Mit dem Taxi ging es zurück in unser Feriendomizil.
Heute geht’s zurück nach Hause.
Eigentlich ist eine Woche zu wenig, aber man soll ja aufhören wenn es am schönsten ist….

Historie der Deutschen….

Der Ort Ketrzyn hieß zu deutscher Zeit Rastenburg und ist eigentlich heute nur bekannt durch das Militärmahnmal Wolfsschanze welcher sich ganz in der Nähe, versteckt in einem Wald, befindet.
In dem Gebiet befinden sich sehr viele zum Teil zerstörte und auch verfallene militärische Gebäude eines der Hauptquartiere von Nazi-Deutschland.
Ohne Vorkenntnisse oder einer geführten Tour macht es wenig Sinn in dem Wald herumzulaufen.
Auf dem Rückweg nach Orzysz kommt man durch Gizycko (sprich Gidschitzko),was an einem See gelegen ist.
Die schöne Hafenanlagen aus dem Jahr 2010 lassen darauf schließen dass dort im Sommer bestimmt einiges los ist.
Wieder zurück besuchen wir eine weitere Tante, was sich trotz meiner kleinen Sprachbarriere als sehr lustig und interessant herausstellte.
Wieder zurück spielten wir wie am Vortag wieder Kniffel und ließen den abend mit Zubrowka i Jablko ausklingen.
Morgen geht es weiter nach Danzig.

Warszawa… ziemlich feucht

Mit der Bahn ging es von Otwock nach Warschau, mitten ins Zentrum.

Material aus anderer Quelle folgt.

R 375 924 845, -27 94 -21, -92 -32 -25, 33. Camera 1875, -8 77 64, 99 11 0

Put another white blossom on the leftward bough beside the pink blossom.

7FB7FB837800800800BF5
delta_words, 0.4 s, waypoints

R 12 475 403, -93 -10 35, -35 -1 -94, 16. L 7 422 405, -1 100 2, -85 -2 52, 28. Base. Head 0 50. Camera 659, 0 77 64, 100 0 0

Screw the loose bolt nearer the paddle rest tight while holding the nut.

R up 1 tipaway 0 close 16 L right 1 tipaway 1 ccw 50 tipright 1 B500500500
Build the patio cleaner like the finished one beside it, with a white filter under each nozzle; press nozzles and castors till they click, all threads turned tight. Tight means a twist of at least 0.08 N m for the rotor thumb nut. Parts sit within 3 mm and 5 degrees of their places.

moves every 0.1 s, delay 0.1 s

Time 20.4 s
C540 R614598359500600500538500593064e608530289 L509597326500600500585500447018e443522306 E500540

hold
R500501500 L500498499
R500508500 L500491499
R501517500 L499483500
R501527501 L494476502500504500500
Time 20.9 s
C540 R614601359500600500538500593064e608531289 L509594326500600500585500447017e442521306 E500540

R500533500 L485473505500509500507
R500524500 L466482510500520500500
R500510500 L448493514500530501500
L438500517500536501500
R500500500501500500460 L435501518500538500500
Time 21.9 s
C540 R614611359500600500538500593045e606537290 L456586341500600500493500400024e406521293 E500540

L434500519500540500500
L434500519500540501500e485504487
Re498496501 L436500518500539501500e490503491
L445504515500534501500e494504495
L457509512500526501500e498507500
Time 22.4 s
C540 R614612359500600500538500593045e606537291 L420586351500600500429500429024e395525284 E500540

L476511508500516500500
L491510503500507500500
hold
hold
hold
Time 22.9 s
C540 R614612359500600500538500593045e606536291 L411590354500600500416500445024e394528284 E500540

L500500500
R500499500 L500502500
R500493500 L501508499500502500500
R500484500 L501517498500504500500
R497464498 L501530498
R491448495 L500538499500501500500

Die Bahn kommt unterirdisch in Warschau an, wenn man dann die Station verlässt sieht man etliche Hochhäuser und große Paläste, wie zum Beispiel den Kulturpalast, welcher eines der Wahrzeichen der Stadt ist.

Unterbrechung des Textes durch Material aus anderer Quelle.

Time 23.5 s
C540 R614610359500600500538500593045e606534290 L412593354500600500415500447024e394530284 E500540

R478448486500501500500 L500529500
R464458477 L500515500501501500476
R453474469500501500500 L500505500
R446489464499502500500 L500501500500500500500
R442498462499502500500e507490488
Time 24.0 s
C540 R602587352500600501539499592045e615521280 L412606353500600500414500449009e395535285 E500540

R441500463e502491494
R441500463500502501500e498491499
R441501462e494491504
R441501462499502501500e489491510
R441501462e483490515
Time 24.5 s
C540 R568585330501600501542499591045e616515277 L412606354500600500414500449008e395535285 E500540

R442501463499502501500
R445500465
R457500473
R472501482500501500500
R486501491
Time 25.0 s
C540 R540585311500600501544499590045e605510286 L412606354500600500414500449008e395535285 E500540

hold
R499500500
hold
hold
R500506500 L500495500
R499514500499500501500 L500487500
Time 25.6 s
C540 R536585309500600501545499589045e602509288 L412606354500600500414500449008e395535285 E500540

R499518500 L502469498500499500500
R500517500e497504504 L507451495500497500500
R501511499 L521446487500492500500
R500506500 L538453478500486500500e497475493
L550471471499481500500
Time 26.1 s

Der Onkel machte mit uns eine geführte Tour durch die Stadt.
Es gibt viele Kulturdenkmäler die nach dem Krieg authentisch wieder aufgebaut wurden, da fast alles zerstört war.

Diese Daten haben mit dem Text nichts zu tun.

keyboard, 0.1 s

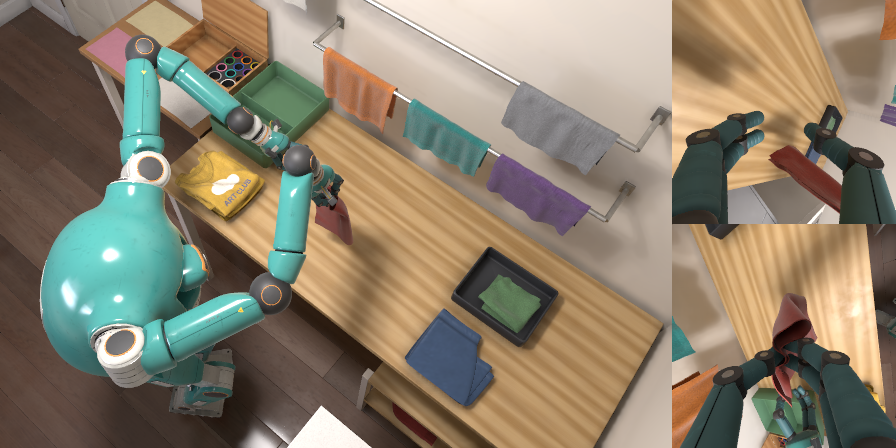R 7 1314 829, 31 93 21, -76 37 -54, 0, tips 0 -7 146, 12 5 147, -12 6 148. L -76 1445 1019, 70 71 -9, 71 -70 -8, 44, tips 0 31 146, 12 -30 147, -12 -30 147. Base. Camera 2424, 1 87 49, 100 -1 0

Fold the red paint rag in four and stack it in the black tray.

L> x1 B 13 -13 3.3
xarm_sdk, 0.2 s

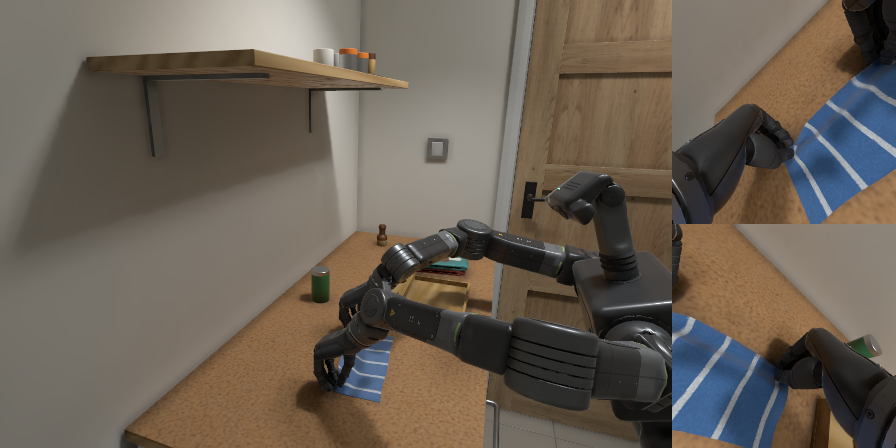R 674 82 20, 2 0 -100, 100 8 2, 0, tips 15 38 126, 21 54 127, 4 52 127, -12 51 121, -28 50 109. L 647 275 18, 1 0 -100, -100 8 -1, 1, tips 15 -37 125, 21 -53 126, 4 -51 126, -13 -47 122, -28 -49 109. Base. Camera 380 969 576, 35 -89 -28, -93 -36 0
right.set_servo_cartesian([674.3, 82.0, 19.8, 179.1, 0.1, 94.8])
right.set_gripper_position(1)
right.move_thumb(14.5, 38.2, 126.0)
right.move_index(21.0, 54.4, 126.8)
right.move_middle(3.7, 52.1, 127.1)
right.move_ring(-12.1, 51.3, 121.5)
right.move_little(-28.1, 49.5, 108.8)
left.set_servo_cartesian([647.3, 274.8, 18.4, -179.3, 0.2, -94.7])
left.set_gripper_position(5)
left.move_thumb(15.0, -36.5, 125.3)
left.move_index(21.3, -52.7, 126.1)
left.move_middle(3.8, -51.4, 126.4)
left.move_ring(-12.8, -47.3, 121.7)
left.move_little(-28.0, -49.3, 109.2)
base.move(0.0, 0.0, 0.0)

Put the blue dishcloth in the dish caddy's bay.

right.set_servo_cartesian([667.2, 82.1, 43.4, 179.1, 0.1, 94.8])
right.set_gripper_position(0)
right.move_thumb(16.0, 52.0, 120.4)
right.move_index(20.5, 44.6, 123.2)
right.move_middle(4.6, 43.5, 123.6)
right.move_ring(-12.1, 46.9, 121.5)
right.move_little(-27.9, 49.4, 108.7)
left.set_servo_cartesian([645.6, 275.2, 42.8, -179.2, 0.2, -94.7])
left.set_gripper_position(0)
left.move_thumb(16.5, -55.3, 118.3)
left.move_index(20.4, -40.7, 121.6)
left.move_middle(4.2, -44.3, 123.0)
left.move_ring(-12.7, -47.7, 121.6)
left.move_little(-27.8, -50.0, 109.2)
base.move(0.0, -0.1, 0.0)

Der Onkel kennt sich sehr gut mit der Geschichte Polens und Warschaus aus und erzählte uns so manche historische Geschichte zu den verschiedenen Orten.
Mittlerweile schneite es heftig, das Wetter spielt leider nicht immer mit.
In einem kleinen Café im Kolonialstil nahmen wir eine Kleinigkeit zu uns.
Irgendwie schmeckt hier alles so toll, dass ich sagen könnte es ist auch eine Art kulinarische Reise für mich.
Mit dem Bus ging es zurück zur Bahn die uns wieder nach Otwock brachte.
Wieder zurück hatte die Tante schon wieder ein richtig gutes aufwendiges essen vorbereitet.
Einmal mehr muss ich sagen die Gastfreundschaft hat hier einen sehr hohen Stellenwert.
Ich bin froh dass meine Kochana (Liebling) mich mitgenommen hat um all das kennenzulernen.
Heute geht es weiter Richtung Norden nach Orzysz.